Although we’ve written previously about how to prepare vehicles for shipment and how to save transportation costs and time, we’ve never addressed the other end of the process. MetroGistics would like to offer the following tips on how to prepare to receive vehicle shipments.
1. Have an allocated delivery drop area
• This will help ensure a safe unload of your vehicle(s) while maintaining the safety of the driver.
• As a rule of thumb, drivers need at least 150-175 feet of clearance (that includes the length of the truck).
2. Communicate with the transport company
• It’s always good to communicate any changes in delivery area or receiving hours to your dispatcher to avoid delays.
• You’ll also want to let your dispatcher know of any changes in infrastructure (e.g., different entry gates, low-clearance bridges, major road constructions) in your area.
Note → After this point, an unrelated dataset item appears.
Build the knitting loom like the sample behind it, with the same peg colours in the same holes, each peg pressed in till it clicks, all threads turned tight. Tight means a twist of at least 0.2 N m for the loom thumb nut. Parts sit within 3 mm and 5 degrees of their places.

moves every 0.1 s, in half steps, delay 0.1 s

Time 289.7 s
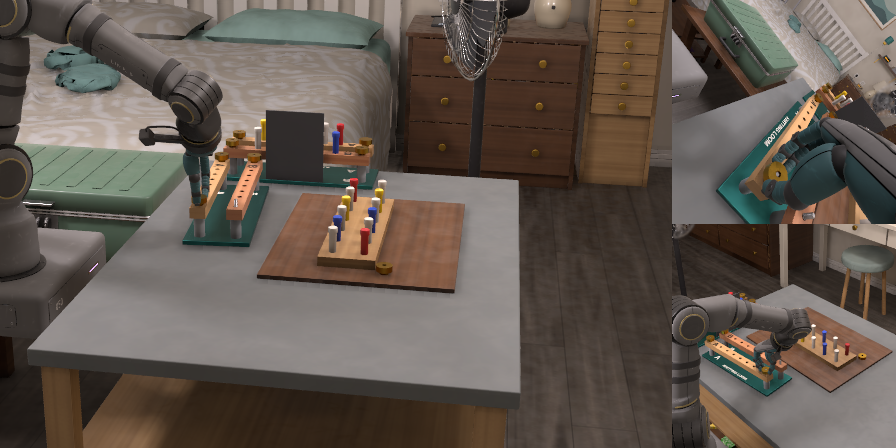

• Having a point person ensures that the right vehicles are delivered to you. There are times a driver arrives at a business and can’t unload because he can’t find a person who knows about the delivery.
3. Inspect your vehicle(s)
• When your vehicle arrives, make sure to do a thorough inspection with the driver present. Drivers should perform an inspection at the time of pickup and note any existing damage, if any, on the Bill of Lading (BOL). When the origin of the shipment is an auction, any damages found are noted on the vehicle gate pass. Use the BOL to note any damages on the vehicle. The driver will keep a copy of this “condition report,” as will you. Sign the BOL only after you’ve inspected the vehicle(s).
• If your business accepts deliveries after hours, the condition report will have a Subject to Inspection (STI) stamp or signature written on it. As soon as you are able to take physical possession of the vehicle, you should still do a thorough inspection and note any and all damages.
• If you see damage, take pictures and contact the claims department at the transport company as soon as possible. Even if you do not have pictures, the sooner you report the damage to the claims department, the better.
• Signing a clean BOL will make it very difficult to file a claim.
• Also keep in mind that normal wear and tear on a pre-owned vehicle is not considered major damage.
4. Check the driver’s paperwork
• When a carrier arrives at your business, have your point person check the BOL to make sure the driver is at the correct location and verify the vehicles that are intended for your company. A carrier can have a full truckload but only one or two vehicles may be for your location.
• Many times a carrier is transporting two or three of the same type of vehicle. Always verify that the VIN number on the BOL matches the VIN plate on the vehicle.
Following these steps will ensure a smooth delivery process, and you don’t have to wait until your next order to notify your dispatcher of any changes.